Had a hundred seventy-five sweet-tempered horned Herefords and fifteen sleepy bulls. Shipped the calves all over for hybrid vigor, mostly to the south. Had some go clear to Florida. A Hereford still had its horns was a walkin miracle and the old sumbitch had him a smart little deal goin. I soon learned to give him credit for such things, and the old lady barking commands off the sofa weren’t no slouch neither. Anybody else seen their books might say they could be winterin in Phoenix.

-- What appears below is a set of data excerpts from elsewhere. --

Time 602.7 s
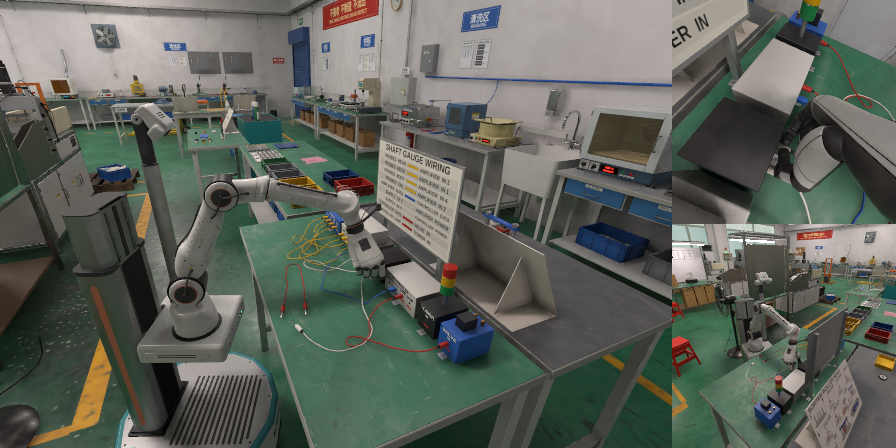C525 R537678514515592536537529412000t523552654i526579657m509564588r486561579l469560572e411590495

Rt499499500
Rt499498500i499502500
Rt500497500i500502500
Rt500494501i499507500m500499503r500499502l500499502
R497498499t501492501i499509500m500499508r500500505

They didn’t have no bunkhouse, just a LeisureLife mobile home that had lost its wheels about thirty years ago, and they had it positioned by the door of the barn so it’d be convenient for the hired man to stagger out at all hours and fight breech birth and scours and any other disorder sent down by the cow gods. We had some doozies. One heifer had got pregnant and her calf was near as big as she was. Had to reach in and take it out in pieces. When we threw the head out on the ground she turned to it and lowed like it was her baby. Everything a cow does is to make itself into meat as fast as it can so somebody can eat it. It’s a terrible life, and a cowboy is its little helper.
The old sumbitch and I got along good. We got through calvin and got to see them pairs and bulls run out onto the new grass. Nothin like seeing all that meat feel a little temporary joy. Then we bladed out the corrals and watched em dry under the spring sun at long last. Only mishap was the manure spreader threw a rock and knocked me senseless and I drove the rig into an irrigation ditch. The old sumbitch never said a word but chained up and pulled us out with his Ford.
We led his cavvy out of the hills afoot with two buckets of sweet feed. Had a little of everything, including a blue roan I fancied, but he said it was a Hancock and bucked like the National Finals in Las Vegas, kicking out behind and squalling, and was just a man-killer. “Stick to the bays,” he said. “The West was won on a bay horse.”